John Curtis Chamberlain

John Curtis Chamberlain ( born June 5, 1772 in Worcester, Massachusetts, † December 8, 1834 in Utica, New York ) was an American politician. Between 1809 and 1811 he represented the State of New Hampshire in the U.S. House of Representatives.

Career

John Chamberlain studied until 1793 at Harvard College, which later became Harvard University. After a subsequent study of law and its made ​​in 1796 admitted to the bar he began in Alstead (New Hampshire) to work in his new profession.

Politically, Chamberlain member of the Federalist Party, founded by Alexander Hamilton. Between 1802 and 1804 he was a member of the House of Representatives from New Hampshire. In 1804 he moved to Charlestown. In the congressional elections of 1808, which were held all across the state, he was elected for the second parliamentary seat from New Hampshire in the U.S. House of Representatives in Washington. There he entered on March 4, 1809, to succeed Daniel Meserve Durell. Since he resigned in 1810 to run again, he was only able to complete a term in Congress until March 3, 1811.

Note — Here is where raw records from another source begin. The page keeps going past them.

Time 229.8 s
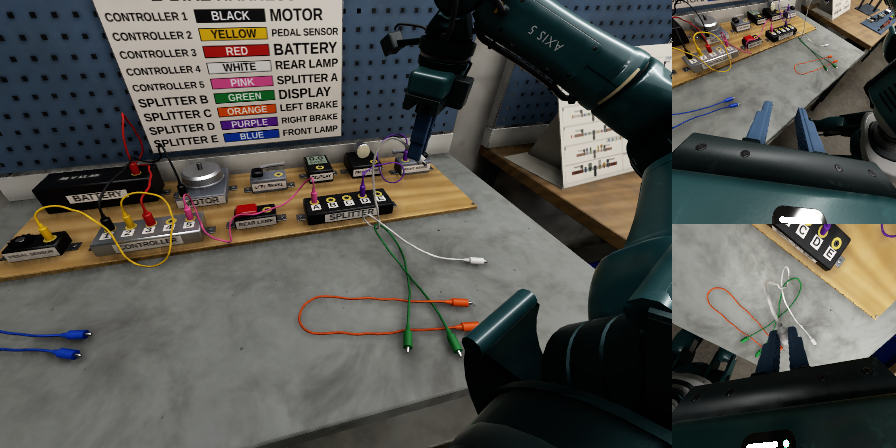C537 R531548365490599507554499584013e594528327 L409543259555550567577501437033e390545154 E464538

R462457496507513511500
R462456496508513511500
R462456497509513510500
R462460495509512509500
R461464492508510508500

After his time in Congress Chamberlain again worked as a lawyer. In 1818 he was again a deputy in the State House of Representatives. He also worked as an amateur historian and poet. The mid 1820s moved by John Chamberlain Honeoye Falls, New York. Already in 1826 he moved on to Utica. In his new home he worked as a lawyer. He died on December 8, 1834 in Utica.